Eastern Cape Proevippa wolf spider

Scientific classification
- Kingdom: Animalia
- Phylum: Arthropoda
- Subphylum: Chelicerata
- Class: Arachnida
- Order: Araneae
- Infraorder: Araneomorphae
- Family: Lycosidae
- Genus: Proevippa
- Species: P. dregei
- Binomial name: Proevippa dregei (Purcell, 1903)
- Synonyms: Lycosa dregei Purcell, 1903 ; Arctosa dregei Roewer, 1955 ;

= Proevippa dregei =

- Authority: (Purcell, 1903)

Species of spider

Proevippa dregei is a species of spider in the family Lycosidae. It is endemic to South Africa and is commonly known as the Eastern Cape Proevippa wolf spider.

==Distribution==

Proevippa dregei is found in South Africa. It is endemic to the Eastern Cape province, where it is recorded from several localities at altitudes ranging from 30 to 1,381 m.
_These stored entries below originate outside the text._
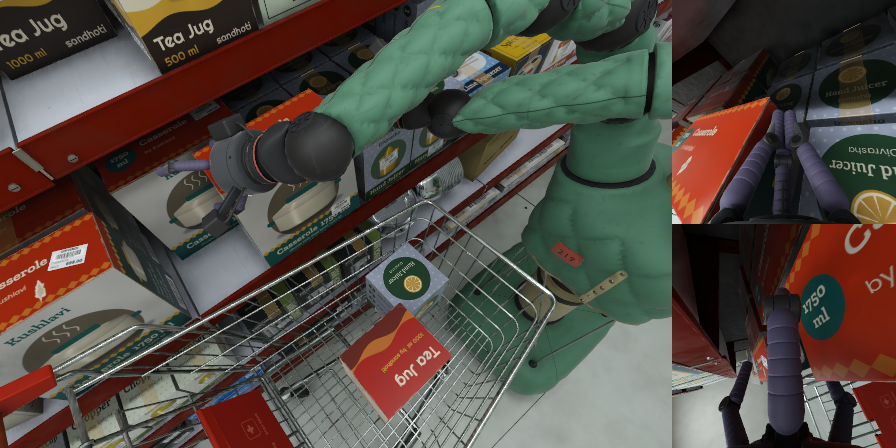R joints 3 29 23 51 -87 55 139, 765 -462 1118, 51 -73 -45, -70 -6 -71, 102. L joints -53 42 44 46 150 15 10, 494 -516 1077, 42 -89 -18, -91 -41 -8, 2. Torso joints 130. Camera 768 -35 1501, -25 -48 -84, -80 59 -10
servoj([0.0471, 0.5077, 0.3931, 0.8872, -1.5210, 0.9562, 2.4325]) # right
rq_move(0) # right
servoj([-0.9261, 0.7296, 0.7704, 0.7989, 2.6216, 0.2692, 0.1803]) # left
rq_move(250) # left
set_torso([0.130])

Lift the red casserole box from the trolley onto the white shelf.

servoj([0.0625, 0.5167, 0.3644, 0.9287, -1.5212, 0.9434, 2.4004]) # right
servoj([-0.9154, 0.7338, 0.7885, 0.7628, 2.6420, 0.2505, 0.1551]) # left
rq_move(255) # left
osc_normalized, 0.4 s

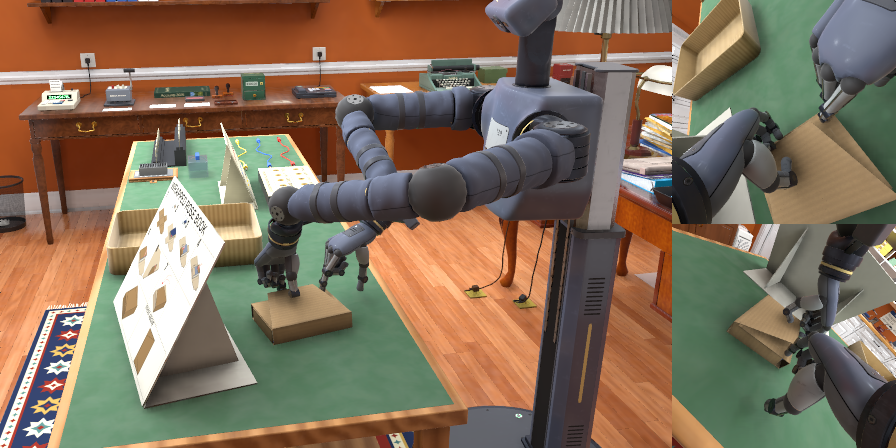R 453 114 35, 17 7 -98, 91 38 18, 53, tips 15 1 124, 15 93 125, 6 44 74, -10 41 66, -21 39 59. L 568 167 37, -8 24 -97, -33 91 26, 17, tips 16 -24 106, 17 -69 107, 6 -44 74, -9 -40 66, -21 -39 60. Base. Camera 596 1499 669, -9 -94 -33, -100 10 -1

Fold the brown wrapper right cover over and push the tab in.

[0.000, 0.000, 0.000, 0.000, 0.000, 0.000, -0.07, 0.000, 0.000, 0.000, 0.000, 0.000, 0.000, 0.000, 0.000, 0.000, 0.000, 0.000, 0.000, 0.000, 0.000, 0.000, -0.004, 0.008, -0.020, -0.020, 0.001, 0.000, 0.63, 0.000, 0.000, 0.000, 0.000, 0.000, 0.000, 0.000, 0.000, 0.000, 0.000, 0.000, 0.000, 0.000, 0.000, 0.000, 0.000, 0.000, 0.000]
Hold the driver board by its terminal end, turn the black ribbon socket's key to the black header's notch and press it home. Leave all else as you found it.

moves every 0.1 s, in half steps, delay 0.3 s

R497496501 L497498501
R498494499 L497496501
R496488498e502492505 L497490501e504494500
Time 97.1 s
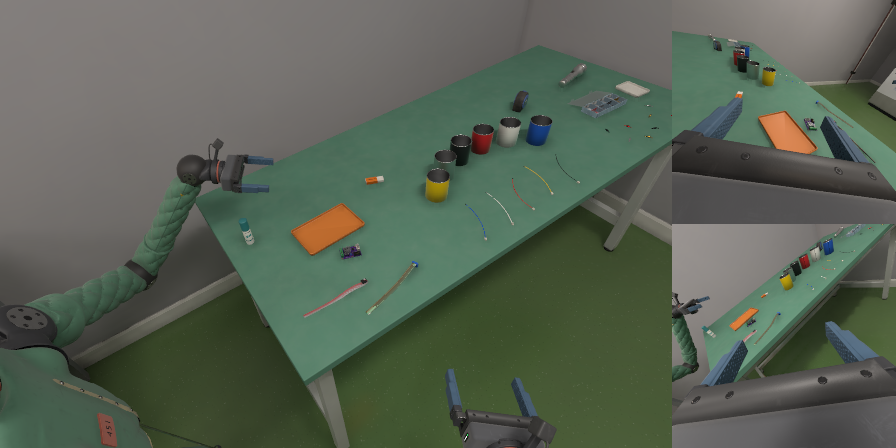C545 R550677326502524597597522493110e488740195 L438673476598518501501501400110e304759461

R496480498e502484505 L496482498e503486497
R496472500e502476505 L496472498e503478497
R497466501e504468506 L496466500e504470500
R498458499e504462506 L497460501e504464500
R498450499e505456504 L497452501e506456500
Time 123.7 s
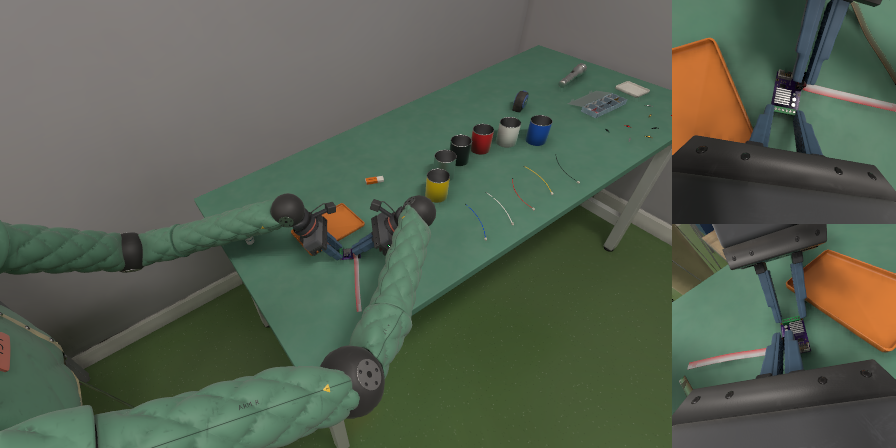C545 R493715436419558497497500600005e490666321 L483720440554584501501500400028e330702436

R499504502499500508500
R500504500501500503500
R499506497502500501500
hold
Localities include Van Stadens River, Dunbrody, East London, Graaff-Reinet, Mountain Zebra National Park, Uitenhage, Willowmore, and Jeffrey's Bay.

==Habitat and ecology==
Proevippa dregei is a free-running ground dwelling spider sampled from the Thicket biome.

==Description==

The abdomen is dark brown with a paler median V-shaped mark. It is clothed in long, sub-erect dark hairs. The underside and spinnerets are pale yellow. The total length is 10.5 mm.

==Conservation==
Proevippa dregei is listed as Least Concern by the South African National Biodiversity Institute due to its wide geographic range within the Eastern Cape. The species is threatened by loss of habitat for crop farming but is protected in Mountain Zebra National Park.

==Taxonomy==
Proevippa dregei was originally described by Purcell in 1903 as Lycosa dregei from Van Stadens River. The species was transferred to Arctosa by Roewer in 1955 and subsequently to Chaleposa by Russell-Smith in 1981, before being moved to Proevippa. It is known from both sexes.